How to Avoid IRS Liens and Levies
Liens and levies are tools the IRS uses to collect back taxes. Here’s more about each one — and how to avoid both of them.
If you haven’t made arrangements with the IRS to pay your tax balance, the IRS sends a series of notices to try to collect the back taxes. The IRS then starts enforced collection actions, including tax liens and levies.
How the IRS issues levies
The IRS can issue a levy to seize (take) your income and assets. The process follows several steps.
First, the IRS must provide you with:
- Notice and demand for payment
- Notice of intent to levy
- Notice of your right to a Collection Due Process hearing
Most of the time, the IRS sends five letters, starting about six weeks after you file a return. The five letters are often called the collection “notice stream” (notice numbers CP14, CP501, CP503, CP504, and L1058/LT11).
If you receive the last notice and don’t pay the balance or make other arrangements to pay, the IRS can levy your income and assets, garnish your wages and take money in your bank accounts.
How to avoid a levy
If you owe the taxes, one way to avoid a levy—or remove one—is to reach an agreement with the IRS to pay your balance. This means you’ll need to analyze your financial situation and your ability to pay the IRS.
One common solution is an extension of time to pay the full balance. Extensions can give you up to 120 days to pay the balance and avoid a levy.
If you can’t pay with an extension, the IRS offers several types of monthly payment plans, called IRS installment agreements. If you can’t pay anything, you may consider requesting currently not collectible status. This status classifies you as temporarily unable to pay. Requests for both of these agreements suspend levy actions.
Once the IRS accepts your installment agreement, the IRS won’t issue a levy unless you default on the agreement. If the IRS places you in currently not collectible status, the IRS won’t levy your assets. But the IRS can remove the currently not collectible status in the future if it determines that you can pay the tax balance.
How the IRS issues liens
When you owe back taxes, the IRS can issue a federal tax lien that gives the IRS a legal claim to your property. A Notice of Federal Tax Lien may also be filed at your local courthouse and is a public record. A recorded federal tax lien establishes the government’s right to your assets over other creditors.
The IRS waits to record most tax liens until after it has sent all five notices in the collection notice stream and hasn’t received payment.
You’ll want to avoid a Notice of Federal Tax Lien. Liens can affect your ability to attract new business clients, secure and maintain credit, and obtain employment.
How to avoid a lien
Avoiding a tax lien filing is more complicated than avoiding a levy. The IRS can file a tax lien even if you have an agreement to pay the IRS. IRS business rules say that a tax lien won’t be filed if you owe less than $10,000. But the IRS reserves the right to file a lien to protect its interests. For example, the IRS might file a lien in the case of a pending bankruptcy or if the IRS thinks you’re getting rid of assets to avoid payment.
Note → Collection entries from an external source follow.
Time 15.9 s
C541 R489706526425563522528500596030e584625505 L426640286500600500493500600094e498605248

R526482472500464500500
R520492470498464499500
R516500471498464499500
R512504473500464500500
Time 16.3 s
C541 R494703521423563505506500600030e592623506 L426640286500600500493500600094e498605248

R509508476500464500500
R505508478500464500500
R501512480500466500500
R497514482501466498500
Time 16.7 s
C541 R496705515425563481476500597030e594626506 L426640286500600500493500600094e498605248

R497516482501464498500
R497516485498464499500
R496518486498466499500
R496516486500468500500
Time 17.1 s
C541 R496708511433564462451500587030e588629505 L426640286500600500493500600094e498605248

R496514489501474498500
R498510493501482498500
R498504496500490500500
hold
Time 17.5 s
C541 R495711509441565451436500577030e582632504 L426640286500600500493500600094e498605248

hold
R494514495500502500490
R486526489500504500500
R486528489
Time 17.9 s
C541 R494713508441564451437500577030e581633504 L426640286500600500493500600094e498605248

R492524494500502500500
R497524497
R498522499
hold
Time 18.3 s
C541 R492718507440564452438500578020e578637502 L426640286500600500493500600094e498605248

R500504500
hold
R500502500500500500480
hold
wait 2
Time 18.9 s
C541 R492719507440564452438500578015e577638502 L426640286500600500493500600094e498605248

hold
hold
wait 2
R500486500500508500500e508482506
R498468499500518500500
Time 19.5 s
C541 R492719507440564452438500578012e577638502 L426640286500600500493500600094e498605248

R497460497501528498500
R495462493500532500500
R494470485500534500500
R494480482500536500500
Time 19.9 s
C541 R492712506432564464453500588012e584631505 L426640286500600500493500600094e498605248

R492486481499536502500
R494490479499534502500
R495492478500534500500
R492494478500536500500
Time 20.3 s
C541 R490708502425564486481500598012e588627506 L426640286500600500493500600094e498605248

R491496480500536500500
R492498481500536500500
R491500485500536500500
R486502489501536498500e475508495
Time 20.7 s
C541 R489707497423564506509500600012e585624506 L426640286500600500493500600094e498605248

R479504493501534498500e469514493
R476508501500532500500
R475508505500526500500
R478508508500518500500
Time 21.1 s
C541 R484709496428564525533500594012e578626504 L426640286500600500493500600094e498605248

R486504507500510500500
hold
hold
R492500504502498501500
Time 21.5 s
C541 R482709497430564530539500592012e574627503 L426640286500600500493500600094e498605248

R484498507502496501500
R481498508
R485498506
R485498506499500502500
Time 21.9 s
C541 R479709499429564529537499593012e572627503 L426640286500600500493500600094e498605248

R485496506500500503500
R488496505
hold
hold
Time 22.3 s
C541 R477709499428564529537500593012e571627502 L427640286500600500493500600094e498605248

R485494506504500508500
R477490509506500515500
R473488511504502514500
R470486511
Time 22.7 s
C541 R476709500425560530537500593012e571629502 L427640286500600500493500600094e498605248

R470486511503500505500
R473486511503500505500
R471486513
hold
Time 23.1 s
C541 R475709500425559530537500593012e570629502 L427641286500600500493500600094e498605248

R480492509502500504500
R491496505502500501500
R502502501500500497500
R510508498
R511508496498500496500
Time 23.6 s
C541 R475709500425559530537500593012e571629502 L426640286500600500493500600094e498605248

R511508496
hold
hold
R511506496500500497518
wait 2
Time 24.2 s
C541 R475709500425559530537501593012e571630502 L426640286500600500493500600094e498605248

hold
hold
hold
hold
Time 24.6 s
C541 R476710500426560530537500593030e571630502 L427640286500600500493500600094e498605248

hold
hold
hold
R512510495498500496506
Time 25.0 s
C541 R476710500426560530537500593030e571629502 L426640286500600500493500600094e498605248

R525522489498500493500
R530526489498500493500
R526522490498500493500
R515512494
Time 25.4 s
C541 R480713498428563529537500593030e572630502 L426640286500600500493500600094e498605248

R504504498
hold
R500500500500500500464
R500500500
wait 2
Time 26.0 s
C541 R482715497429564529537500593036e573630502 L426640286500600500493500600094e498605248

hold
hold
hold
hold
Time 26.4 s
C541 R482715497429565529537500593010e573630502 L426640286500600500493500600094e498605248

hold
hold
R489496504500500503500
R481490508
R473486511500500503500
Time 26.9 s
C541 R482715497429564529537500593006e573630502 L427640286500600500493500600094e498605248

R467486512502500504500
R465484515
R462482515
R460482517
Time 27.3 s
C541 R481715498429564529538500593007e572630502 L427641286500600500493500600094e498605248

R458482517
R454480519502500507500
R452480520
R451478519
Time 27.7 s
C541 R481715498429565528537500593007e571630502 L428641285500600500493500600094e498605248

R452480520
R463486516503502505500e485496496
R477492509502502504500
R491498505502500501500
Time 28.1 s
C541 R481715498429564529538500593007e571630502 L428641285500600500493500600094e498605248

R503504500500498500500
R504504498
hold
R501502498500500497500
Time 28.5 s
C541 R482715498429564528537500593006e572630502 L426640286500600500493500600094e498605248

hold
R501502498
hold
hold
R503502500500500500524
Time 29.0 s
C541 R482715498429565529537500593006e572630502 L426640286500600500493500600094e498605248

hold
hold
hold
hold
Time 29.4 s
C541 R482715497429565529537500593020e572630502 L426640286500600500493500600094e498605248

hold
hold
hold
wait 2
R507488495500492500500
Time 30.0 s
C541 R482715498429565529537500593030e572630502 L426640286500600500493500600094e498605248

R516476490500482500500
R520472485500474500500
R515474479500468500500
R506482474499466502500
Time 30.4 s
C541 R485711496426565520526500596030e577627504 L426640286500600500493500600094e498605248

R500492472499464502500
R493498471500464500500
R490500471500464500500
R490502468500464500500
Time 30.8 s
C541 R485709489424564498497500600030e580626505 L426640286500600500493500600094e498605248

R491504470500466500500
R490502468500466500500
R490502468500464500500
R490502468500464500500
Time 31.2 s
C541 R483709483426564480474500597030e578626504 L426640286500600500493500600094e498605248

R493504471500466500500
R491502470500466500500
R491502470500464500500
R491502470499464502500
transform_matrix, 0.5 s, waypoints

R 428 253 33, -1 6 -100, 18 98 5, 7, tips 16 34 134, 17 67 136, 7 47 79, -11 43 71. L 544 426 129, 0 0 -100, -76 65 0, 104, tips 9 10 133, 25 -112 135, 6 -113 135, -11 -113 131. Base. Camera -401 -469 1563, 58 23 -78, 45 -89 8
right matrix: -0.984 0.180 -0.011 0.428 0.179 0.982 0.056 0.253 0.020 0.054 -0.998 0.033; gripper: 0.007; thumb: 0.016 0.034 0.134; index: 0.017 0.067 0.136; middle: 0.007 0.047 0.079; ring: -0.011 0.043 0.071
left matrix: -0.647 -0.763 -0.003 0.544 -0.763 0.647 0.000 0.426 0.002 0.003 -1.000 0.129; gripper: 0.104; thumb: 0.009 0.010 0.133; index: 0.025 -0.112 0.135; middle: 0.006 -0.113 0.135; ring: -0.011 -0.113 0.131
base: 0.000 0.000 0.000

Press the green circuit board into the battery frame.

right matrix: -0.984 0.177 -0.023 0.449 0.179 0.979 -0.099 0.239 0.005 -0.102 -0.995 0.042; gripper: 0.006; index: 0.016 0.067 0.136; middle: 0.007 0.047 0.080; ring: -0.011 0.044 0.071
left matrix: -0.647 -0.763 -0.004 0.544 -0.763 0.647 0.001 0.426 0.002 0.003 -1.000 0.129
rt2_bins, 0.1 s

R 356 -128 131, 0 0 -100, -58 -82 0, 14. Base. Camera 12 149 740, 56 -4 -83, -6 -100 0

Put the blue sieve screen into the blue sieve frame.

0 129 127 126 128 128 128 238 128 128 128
Even if you owe more than $10,000, you can still avoid a federal tax lien filing. If you can’t pay the tax right away, the best ways to avoid a lien are to request an extension of time to pay of up to 120 days or get a streamlined installment agreement to pay the full balance.
Streamlined installment agreements require you to pay the full balance within six years or before the collection statute of limitations expires, whichever is sooner. If your balance is less than $50,000, or if you can pay the balance down to less than $50,000 before establishing the streamlined installment agreement, you can avoid a tax lien.
If your unpaid balance is between $25,000 and $50,000, the IRS won’t file a tax lien if you allow the IRS to take installment agreement payments directly from your bank account or wages.
When you can’t pay your tax balance to the IRS, tax professionals with an understanding of IRS rules for liens and levies can help you avoid enforced collection action. The key is to be proactive in finding an agreement with the IRS that avoids liens and levies.